Drôle de réunion. Au bout de cinq minutes, tout le monde était d’accord : le voile, on s’en fiche. Porte-le, petite oie, ou ne le porte pas, qu’est-ce que cela me fait ? J’ai d’autres chats à fouetter. C’est la tradition néerlandaise de tolérance. Il est quand même difficile d’interdire le voile aux femmes alors que des gus moustachus se baladent tout nus dans le parc Vondel, quasiment sous nos fenêtres. Ce serait le monde à l’envers.
Il nous restait tout de même vingt-quatre heures à tuer avant de pouvoir décemment lever le camp.
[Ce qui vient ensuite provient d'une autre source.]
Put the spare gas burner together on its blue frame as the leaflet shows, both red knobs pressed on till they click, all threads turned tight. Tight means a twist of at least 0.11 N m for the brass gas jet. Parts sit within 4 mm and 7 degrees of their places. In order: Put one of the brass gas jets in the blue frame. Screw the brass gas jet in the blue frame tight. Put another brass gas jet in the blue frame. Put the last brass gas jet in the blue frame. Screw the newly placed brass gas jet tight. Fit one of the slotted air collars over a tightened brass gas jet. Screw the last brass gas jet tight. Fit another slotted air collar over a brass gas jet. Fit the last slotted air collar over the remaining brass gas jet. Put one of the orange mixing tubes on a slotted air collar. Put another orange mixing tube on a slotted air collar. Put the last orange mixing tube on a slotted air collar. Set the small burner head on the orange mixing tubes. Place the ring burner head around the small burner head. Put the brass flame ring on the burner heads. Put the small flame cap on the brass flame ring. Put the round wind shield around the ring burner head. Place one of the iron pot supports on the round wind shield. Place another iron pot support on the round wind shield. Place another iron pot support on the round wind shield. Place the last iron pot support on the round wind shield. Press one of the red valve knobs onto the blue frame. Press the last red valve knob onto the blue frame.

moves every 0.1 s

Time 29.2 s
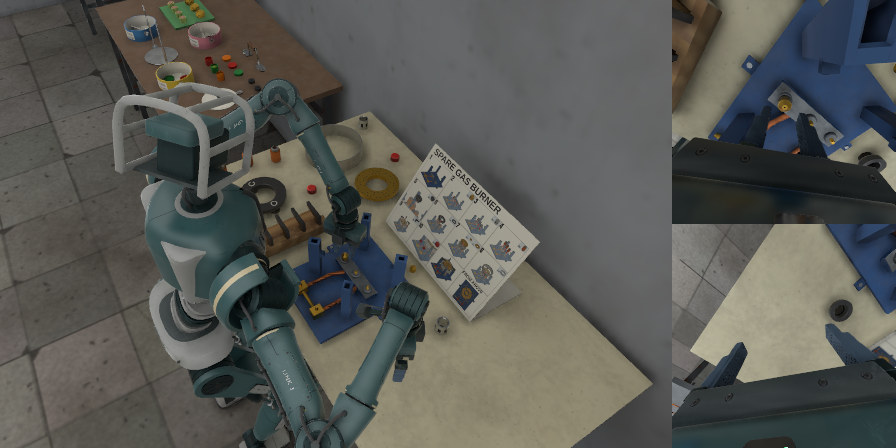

Nous les utilisâmes pour discuter d’une grave question : peut-on porter le burqa au cours d’un examen ? La maîtresse d’école nous avait en effet raconté que deux gamines s’étaient présentées un jour entièrement empaquetées dans cet espèce de linceul couleur de suie. Elle leur demanda :
– Mais qui êtes-vous ?
– Najat, répondit une voix d’outre-tombe.
– Malika, miaula-t-on sous le drap.
Il fallait bien les croire sur parole, puisque, à part la parole, rien ne suintait de dessous le tissu. On laissa faire – toujours la tolérance néerlandaise. Tant d’indulgence donna des idées à des petits truands. Le lendemain, un supermarché fut dévalisé par trois burqas dont dépassaient trois revolvers. Notre dilemme avait changé de nature : la police a-t-elle le droit de soulever un coin du burqa d’un(e) paisible passant(e)?
C’est alors que le juriste donna toute la mesure de son talent. Il nous démontra par a + b qu’un burqa déambulant dans la rue n’était pas un citoyen, puisqu’on ne pouvait pas voir ce qu’il y avait dessous : ce pourrait être un robot ou un Martien. N’étant pas citoyen, ce machin n’est protégé par aucune loi, la police peut farfouiller dessous, on peut donc en faire ce qu’on veut. C’est alors que l’un des sénateurs se réveilla pour crier d’une voix avinée :
– Peut-on shooter dans un burqa ?
Ce télescopage des siècles et des langues, du sport et de la religion, du profane et du sacré ne désarçonna pas le juriste. Il confirma gravement :
– Oui, on peut shooter dans un burqa.
Voilà à quelles hauteurs le débat s’est élevé dans l’Europe démocratique grâce aux petites Najat et Malika.